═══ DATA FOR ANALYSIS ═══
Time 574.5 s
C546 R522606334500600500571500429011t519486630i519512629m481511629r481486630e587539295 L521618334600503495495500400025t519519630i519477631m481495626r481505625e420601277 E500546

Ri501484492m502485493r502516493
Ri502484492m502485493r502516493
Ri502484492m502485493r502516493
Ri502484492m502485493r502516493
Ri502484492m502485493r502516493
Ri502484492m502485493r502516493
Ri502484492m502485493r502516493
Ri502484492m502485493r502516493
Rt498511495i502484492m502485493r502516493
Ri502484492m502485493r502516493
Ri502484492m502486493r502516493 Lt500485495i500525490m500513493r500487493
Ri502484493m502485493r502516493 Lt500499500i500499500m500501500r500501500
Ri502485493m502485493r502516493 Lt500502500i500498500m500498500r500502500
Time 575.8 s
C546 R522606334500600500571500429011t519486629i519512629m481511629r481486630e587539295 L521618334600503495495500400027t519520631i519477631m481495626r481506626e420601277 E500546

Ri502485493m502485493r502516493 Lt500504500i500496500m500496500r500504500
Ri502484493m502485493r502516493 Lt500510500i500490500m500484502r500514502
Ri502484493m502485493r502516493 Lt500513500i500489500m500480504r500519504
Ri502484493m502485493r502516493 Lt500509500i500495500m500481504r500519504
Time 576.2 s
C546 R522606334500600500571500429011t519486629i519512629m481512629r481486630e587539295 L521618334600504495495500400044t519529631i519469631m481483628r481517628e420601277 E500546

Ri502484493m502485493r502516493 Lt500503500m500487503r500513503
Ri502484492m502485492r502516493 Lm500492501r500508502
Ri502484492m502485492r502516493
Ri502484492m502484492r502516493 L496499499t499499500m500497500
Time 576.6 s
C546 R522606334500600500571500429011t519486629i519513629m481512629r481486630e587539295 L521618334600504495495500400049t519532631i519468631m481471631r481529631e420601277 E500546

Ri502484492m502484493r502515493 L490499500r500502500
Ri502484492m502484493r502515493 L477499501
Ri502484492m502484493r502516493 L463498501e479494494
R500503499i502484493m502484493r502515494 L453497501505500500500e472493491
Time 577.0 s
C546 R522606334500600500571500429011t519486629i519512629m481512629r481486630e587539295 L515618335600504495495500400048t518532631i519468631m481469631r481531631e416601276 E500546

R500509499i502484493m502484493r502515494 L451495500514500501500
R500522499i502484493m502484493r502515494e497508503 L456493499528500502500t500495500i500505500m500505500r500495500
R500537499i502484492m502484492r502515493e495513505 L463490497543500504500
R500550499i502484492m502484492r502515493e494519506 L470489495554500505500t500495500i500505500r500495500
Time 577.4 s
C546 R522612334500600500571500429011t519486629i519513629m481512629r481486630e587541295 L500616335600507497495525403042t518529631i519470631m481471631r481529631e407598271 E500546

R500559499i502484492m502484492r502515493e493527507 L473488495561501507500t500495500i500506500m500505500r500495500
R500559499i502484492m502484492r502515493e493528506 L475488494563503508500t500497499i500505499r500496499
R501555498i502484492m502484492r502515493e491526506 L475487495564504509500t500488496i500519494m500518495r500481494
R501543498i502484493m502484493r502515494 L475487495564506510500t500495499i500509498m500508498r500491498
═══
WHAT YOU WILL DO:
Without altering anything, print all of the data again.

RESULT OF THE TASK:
Time 574.5 s
C546 R522606334500600500571500429011t519486630i519512629m481511629r481486630e587539295 L521618334600503495495500400025t519519630i519477631m481495626r481505625e420601277 E500546

Ri501484492m502485493r502516493
Ri502484492m502485493r502516493
Ri502484492m502485493r502516493
Ri502484492m502485493r502516493
Ri502484492m502485493r502516493
Ri502484492m502485493r502516493
Ri502484492m502485493r502516493
Ri502484492m502485493r502516493
Rt498511495i502484492m502485493r502516493
Ri502484492m502485493r502516493
Ri502484492m502486493r502516493 Lt500485495i500525490m500513493r500487493
Ri502484493m502485493r502516493 Lt500499500i500499500m500501500r500501500
Ri502485493m502485493r502516493 Lt500502500i500498500m500498500r500502500
Time 575.8 s
C546 R522606334500600500571500429011t519486629i519512629m481511629r481486630e587539295 L521618334600503495495500400027t519520631i519477631m481495626r481506626e420601277 E500546

Ri502485493m502485493r502516493 Lt500504500i500496500m500496500r500504500
Ri502484493m502485493r502516493 Lt500510500i500490500m500484502r500514502
Ri502484493m502485493r502516493 Lt500513500i500489500m500480504r500519504
Ri502484493m502485493r502516493 Lt500509500i500495500m500481504r500519504
Time 576.2 s
C546 R522606334500600500571500429011t519486629i519512629m481512629r481486630e587539295 L521618334600504495495500400044t519529631i519469631m481483628r481517628e420601277 E500546

Ri502484493m502485493r502516493 Lt500503500m500487503r500513503
Ri502484492m502485492r502516493 Lm500492501r500508502
Ri502484492m502485492r502516493
Ri502484492m502484492r502516493 L496499499t499499500m500497500
Time 576.6 s
C546 R522606334500600500571500429011t519486629i519513629m481512629r481486630e587539295 L521618334600504495495500400049t519532631i519468631m481471631r481529631e420601277 E500546

Ri502484492m502484493r502515493 L490499500r500502500
Ri502484492m502484493r502515493 L477499501
Ri502484492m502484493r502516493 L463498501e479494494
R500503499i502484493m502484493r502515494 L453497501505500500500e472493491
Time 577.0 s
C546 R522606334500600500571500429011t519486629i519512629m481512629r481486630e587539295 L515618335600504495495500400048t518532631i519468631m481469631r481531631e416601276 E500546

R500509499i502484493m502484493r502515494 L451495500514500501500
R500522499i502484493m502484493r502515494e497508503 L456493499528500502500t500495500i500505500m500505500r500495500
R500537499i502484492m502484492r502515493e495513505 L463490497543500504500
R500550499i502484492m502484492r502515493e494519506 L470489495554500505500t500495500i500505500r500495500
Time 577.4 s
C546 R522612334500600500571500429011t519486629i519513629m481512629r481486630e587541295 L500616335600507497495525403042t518529631i519470631m481471631r481529631e407598271 E500546

R500559499i502484492m502484492r502515493e493527507 L473488495561501507500t500495500i500506500m500505500r500495500
R500559499i502484492m502484492r502515493e493528506 L475488494563503508500t500497499i500505499r500496499
R501555498i502484492m502484492r502515493e491526506 L475487495564504509500t500488496i500519494m500518495r500481494
R501543498i502484493m502484493r502515494 L475487495564506510500t500495499i500509498m500508498r500491498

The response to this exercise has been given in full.